先月の下旬から長いこと続いていた天気の崩れがようやく回復したのか、カーテン越しに窓の外から強い日差しが否応なく差し込み、目が覚めた。
ムクリと上半身を起こした途端に、空きっ腹の中で、気持ち悪い、罪悪感みたいなものがうごめいている感覚に陥り、うずくまった。
───どうしよう…
友人の柏木の家に転がり込んでから、もう3日も経っていた。無理言って、物置部屋のスペースと寝袋を貸してもらい、寝泊まりしていたのだ。
なんとか起き上がりリビングに向かうと、柏木はすでに起きていた。ソファーの上であぐらをかきながら朝飯を食っている。
「おはよう…」
「おっ!おはよう!良く眠れ…てないなその感じは(笑)」
そう言って柏木は、2リットルのペットボトルの水を片手に、ニマニマと俺の方を見た。
「悪いな…3日も泊めて貰っちゃって」
「あー、いーのいーの。てか俺もあんな部屋しか用意できなくてスマンな。

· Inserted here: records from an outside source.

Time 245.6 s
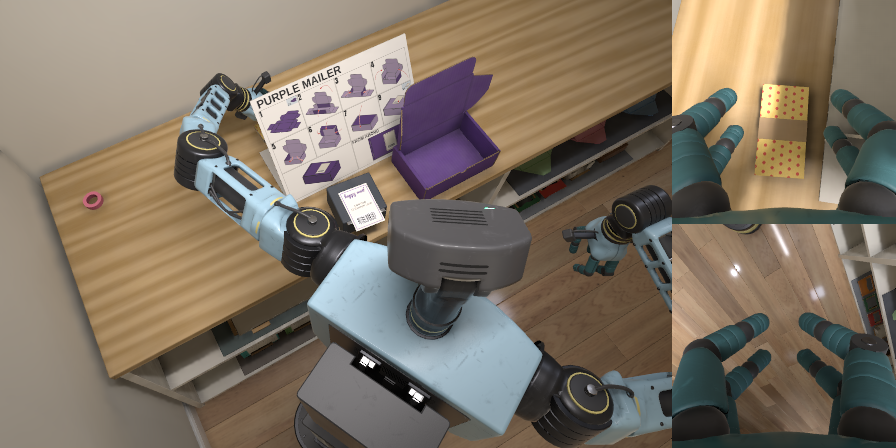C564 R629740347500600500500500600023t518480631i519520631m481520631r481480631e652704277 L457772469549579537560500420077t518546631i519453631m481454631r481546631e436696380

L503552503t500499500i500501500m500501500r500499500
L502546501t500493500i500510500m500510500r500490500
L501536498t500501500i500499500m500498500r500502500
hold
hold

3日連続で寝袋じゃ、さすがに体が痛ぇだろ(笑)マットレスかなんか買っておけば良かったな~」
ボリボリ頭を掻きながら呑気に話す柏木を見て、気持ち悪さは一旦身を潜めた。
寝袋とは言え、フローリングに直に引いてたから、肩と背骨に多少の痛みは感じていたし、正直自宅のベッドの方が良いに決まってる。だが今は、自宅よりも柏木の家に間借りしている方がずっとマシな状況だった。
「無理言ってごめんな…」
「大丈夫だって!(笑)てかお前こそ大丈夫かよ?連絡来たもんだから、遊びにでも来んのかって思ってたけど、玄関開けたらお前メット被ったまま真っ青な顔でずぶ濡れで立ってんもんな。ビビったわ(笑)」柏木はまたニマニマしながら俺に言った。

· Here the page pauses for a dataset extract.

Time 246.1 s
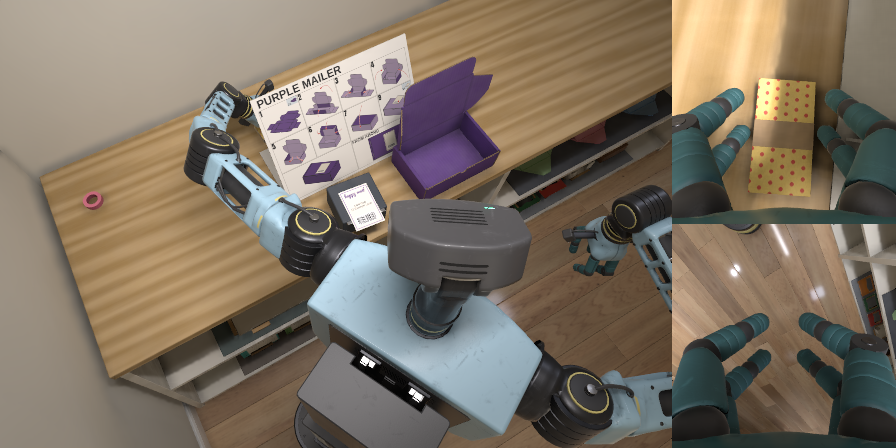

はは…、と苦笑いするしかない。実際にあの時の俺は精神的にかなり切羽詰まっていたのだ。
3日経った今でも、「あれ」は悪夢だったとしか思えない。
ふとした隙にあの光景が鮮明に浮かんでしまいそうだったから、この3日間は酒と馬鹿話とAV鑑賞をして過ごした。そのせいか悪夢の記憶はほぼ消え始めているが、胃の底から恐怖が吹き出してきそうな感覚は未だ抜け切れていない。

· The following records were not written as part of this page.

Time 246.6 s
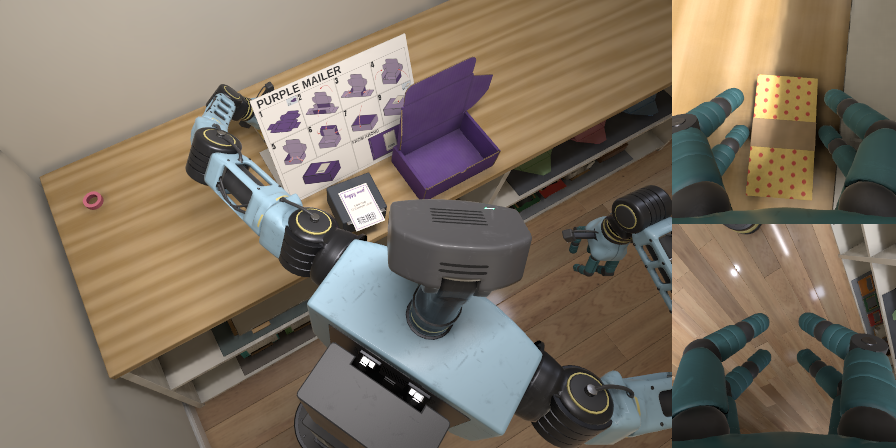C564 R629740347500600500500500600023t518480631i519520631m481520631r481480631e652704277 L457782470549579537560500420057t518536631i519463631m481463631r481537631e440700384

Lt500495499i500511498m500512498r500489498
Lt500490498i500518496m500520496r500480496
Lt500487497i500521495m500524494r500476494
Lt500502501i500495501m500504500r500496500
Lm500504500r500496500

「まあ、お前も気の毒だよな。自分の家で半同棲してたのに、女の方に追い出されるなんてよ。気の強いの持つと苦労が絶えねえな(笑)ヒス起こされてキレられて、包丁向けられたなんて聞いた日にゃ、俺だってそのまま追い出すわけにはいかねえよ(笑)」
「まあ。まあな…俺、別れ方下手糞だからさ(笑)…女と付き合うって難しいな!」
「そーいうもんだよ!やっとわかったか(笑)」
コンビニのパンを齧りながら、ダラダラと朝のニュースを見る。柏木は「こういう娘がいいよなあ、お前どう思う?」と、天気予報そっちのけでお天気キャスターを指さした。ショートヘアで清楚な格好をしたキャスター兼タレントの女子が爽やかに笑っている。
ぼんやりとした頭で「いいんでない?」と答えたが、正直どうでもいい。
それよりもこれからどうするかを牛乳を飲みながら考えていたら、柏木から「なあ温泉行かね?最近リニューアルしたスーパー銭湯。盆休みっつても俺実家には帰らないし。パーッと風呂浴びてまた飲みにでも行こうぜ」と、スーパー銭湯の特典付き入場券を、俺の顔の前にひらつかせた。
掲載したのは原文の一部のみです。